パッケージは、言わば特別なフォルダだ。そのために、フォルダ情報のフラグの使っていなかった1つのビットを利用する。フォルダをパッケージにするには、単にその1つのビットをセットするだけである。パッケージについては、以下のTechnoteに詳細が書かれてある。
http://developer.apple.com/ja/technotes/tn1188.html

フォルダをパッケージにしたり、あるいは戻すユーティリティは、アップルから配付されているサンプルプログラム「Package Tool」(以下のアドレス)にあるので、それを利用すれば良いだろう。おそらく、いずれはCodeWarriorでも自動的にパッケージ作成に対応するようになると思われるが、現状ではこうしたツールを利用して、独自にパッケージ化しなければならない。
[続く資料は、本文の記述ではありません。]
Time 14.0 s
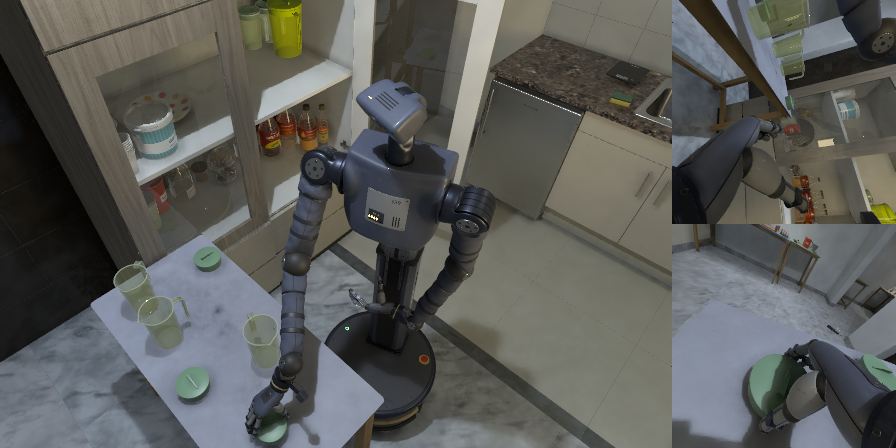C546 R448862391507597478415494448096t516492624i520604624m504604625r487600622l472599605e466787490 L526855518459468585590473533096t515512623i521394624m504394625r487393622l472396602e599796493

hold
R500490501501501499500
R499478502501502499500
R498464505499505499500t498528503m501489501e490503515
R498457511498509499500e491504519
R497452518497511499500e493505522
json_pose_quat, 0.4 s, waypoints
ftp://ftp.apple.com/developer/Sample_Code/Human_Interface_Toolbox/PackageTool.sit

まずはパッケージを作ってみよう。パッケージであるためには、フォルダの最上位レベルに、実行するアプリケーションのエイリアスがあればよい。基本的な要件はそれだけなのだ。つまり、わざわざパッケージ向けのアプリケーションを作る必要はなく、既存のアプリケーションでも、パッケージ化することができる。ここでは、FaceSpanで作ったアプリケーションを次のように、「ファイル名変更」フォルダに配置した。内部にappフォルダを作り、その中にアプリケーションを配置し、ルートレベルにはそのアプリケーションのエイリアスを作成しておいた。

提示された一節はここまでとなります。